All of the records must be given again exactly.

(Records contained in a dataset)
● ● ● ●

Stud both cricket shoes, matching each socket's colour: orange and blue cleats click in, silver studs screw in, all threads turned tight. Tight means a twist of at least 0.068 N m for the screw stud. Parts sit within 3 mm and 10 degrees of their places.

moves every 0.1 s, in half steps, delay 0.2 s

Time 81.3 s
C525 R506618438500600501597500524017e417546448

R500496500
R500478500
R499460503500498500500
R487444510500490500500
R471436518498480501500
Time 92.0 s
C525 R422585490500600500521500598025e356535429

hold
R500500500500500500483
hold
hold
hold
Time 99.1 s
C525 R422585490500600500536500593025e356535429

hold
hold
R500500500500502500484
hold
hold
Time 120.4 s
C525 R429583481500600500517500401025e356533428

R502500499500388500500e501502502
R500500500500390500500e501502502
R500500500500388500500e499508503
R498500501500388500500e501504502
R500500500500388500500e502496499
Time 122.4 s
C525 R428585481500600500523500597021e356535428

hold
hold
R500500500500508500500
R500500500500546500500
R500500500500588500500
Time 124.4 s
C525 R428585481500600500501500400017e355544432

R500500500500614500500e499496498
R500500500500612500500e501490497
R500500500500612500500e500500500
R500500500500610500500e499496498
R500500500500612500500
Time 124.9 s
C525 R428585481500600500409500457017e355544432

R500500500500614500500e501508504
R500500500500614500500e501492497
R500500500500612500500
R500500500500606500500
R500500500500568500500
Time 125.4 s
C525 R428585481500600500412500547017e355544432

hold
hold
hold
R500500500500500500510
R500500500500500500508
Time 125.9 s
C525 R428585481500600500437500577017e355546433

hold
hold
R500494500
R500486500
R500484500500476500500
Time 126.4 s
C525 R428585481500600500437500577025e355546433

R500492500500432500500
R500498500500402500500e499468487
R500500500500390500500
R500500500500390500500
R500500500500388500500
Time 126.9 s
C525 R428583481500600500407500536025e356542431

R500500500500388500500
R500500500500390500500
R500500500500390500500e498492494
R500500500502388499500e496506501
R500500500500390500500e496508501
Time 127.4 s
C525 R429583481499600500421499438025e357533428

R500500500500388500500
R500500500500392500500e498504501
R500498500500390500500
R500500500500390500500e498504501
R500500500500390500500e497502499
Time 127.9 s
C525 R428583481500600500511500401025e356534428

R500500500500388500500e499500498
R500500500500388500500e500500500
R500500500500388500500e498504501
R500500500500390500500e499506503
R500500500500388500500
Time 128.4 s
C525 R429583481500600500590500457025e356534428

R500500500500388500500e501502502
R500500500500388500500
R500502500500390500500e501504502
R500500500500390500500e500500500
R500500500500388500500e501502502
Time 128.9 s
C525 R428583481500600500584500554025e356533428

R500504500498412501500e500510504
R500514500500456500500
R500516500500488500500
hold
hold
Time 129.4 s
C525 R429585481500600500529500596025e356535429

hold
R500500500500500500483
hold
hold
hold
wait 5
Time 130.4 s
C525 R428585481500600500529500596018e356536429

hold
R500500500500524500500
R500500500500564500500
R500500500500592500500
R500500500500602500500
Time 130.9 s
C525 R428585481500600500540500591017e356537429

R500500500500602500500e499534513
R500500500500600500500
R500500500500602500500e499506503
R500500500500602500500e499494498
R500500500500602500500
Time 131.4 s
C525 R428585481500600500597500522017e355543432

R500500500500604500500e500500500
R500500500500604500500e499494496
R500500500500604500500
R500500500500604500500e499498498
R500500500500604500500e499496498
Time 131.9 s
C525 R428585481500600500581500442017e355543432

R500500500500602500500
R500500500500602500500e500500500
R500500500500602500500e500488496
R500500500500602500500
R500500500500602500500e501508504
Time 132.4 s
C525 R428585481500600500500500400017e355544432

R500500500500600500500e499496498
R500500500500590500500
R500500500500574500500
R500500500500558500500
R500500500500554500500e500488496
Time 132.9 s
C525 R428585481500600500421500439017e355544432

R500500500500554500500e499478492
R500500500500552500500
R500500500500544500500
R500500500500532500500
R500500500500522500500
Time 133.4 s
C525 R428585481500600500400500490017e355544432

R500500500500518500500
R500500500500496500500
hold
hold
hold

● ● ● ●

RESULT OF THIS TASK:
Stud both cricket shoes, matching each socket's colour: orange and blue cleats click in, silver studs screw in, all threads turned tight. Tight means a twist of at least 0.068 N m for the screw stud. Parts sit within 3 mm and 10 degrees of their places.

moves every 0.1 s, in half steps, delay 0.2 s

Time 81.3 s
C525 R506618438500600501597500524017e417546448

R500496500
R500478500
R499460503500498500500
R487444510500490500500
R471436518498480501500
Time 92.0 s
C525 R422585490500600500521500598025e356535429

hold
R500500500500500500483
hold
hold
hold
Time 99.1 s
C525 R422585490500600500536500593025e356535429

hold
hold
R500500500500502500484
hold
hold
Time 120.4 s
C525 R429583481500600500517500401025e356533428

R502500499500388500500e501502502
R500500500500390500500e501502502
R500500500500388500500e499508503
R498500501500388500500e501504502
R500500500500388500500e502496499
Time 122.4 s
C525 R428585481500600500523500597021e356535428

hold
hold
R500500500500508500500
R500500500500546500500
R500500500500588500500
Time 124.4 s
C525 R428585481500600500501500400017e355544432

R500500500500614500500e499496498
R500500500500612500500e501490497
R500500500500612500500e500500500
R500500500500610500500e499496498
R500500500500612500500
Time 124.9 s
C525 R428585481500600500409500457017e355544432

R500500500500614500500e501508504
R500500500500614500500e501492497
R500500500500612500500
R500500500500606500500
R500500500500568500500
Time 125.4 s
C525 R428585481500600500412500547017e355544432

hold
hold
hold
R500500500500500500510
R500500500500500500508
Time 125.9 s
C525 R428585481500600500437500577017e355546433

hold
hold
R500494500
R500486500
R500484500500476500500
Time 126.4 s
C525 R428585481500600500437500577025e355546433

R500492500500432500500
R500498500500402500500e499468487
R500500500500390500500
R500500500500390500500
R500500500500388500500
Time 126.9 s
C525 R428583481500600500407500536025e356542431

R500500500500388500500
R500500500500390500500
R500500500500390500500e498492494
R500500500502388499500e496506501
R500500500500390500500e496508501
Time 127.4 s
C525 R429583481499600500421499438025e357533428

R500500500500388500500
R500500500500392500500e498504501
R500498500500390500500
R500500500500390500500e498504501
R500500500500390500500e497502499
Time 127.9 s
C525 R428583481500600500511500401025e356534428

R500500500500388500500e499500498
R500500500500388500500e500500500
R500500500500388500500e498504501
R500500500500390500500e499506503
R500500500500388500500
Time 128.4 s
C525 R429583481500600500590500457025e356534428

R500500500500388500500e501502502
R500500500500388500500
R500502500500390500500e501504502
R500500500500390500500e500500500
R500500500500388500500e501502502
Time 128.9 s
C525 R428583481500600500584500554025e356533428

R500504500498412501500e500510504
R500514500500456500500
R500516500500488500500
hold
hold
Time 129.4 s
C525 R429585481500600500529500596025e356535429

hold
R500500500500500500483
hold
hold
hold
wait 5
Time 130.4 s
C525 R428585481500600500529500596018e356536429

hold
R500500500500524500500
R500500500500564500500
R500500500500592500500
R500500500500602500500
Time 130.9 s
C525 R428585481500600500540500591017e356537429

R500500500500602500500e499534513
R500500500500600500500
R500500500500602500500e499506503
R500500500500602500500e499494498
R500500500500602500500
Time 131.4 s
C525 R428585481500600500597500522017e355543432

R500500500500604500500e500500500
R500500500500604500500e499494496
R500500500500604500500
R500500500500604500500e499498498
R500500500500604500500e499496498
Time 131.9 s
C525 R428585481500600500581500442017e355543432

R500500500500602500500
R500500500500602500500e500500500
R500500500500602500500e500488496
R500500500500602500500
R500500500500602500500e501508504
Time 132.4 s
C525 R428585481500600500500500400017e355544432

R500500500500600500500e499496498
R500500500500590500500
R500500500500574500500
R500500500500558500500
R500500500500554500500e500488496
Time 132.9 s
C525 R428585481500600500421500439017e355544432

R500500500500554500500e499478492
R500500500500552500500
R500500500500544500500
R500500500500532500500
R500500500500522500500
Time 133.4 s
C525 R428585481500600500400500490017e355544432

R500500500500518500500
R500500500500496500500
hold
hold
hold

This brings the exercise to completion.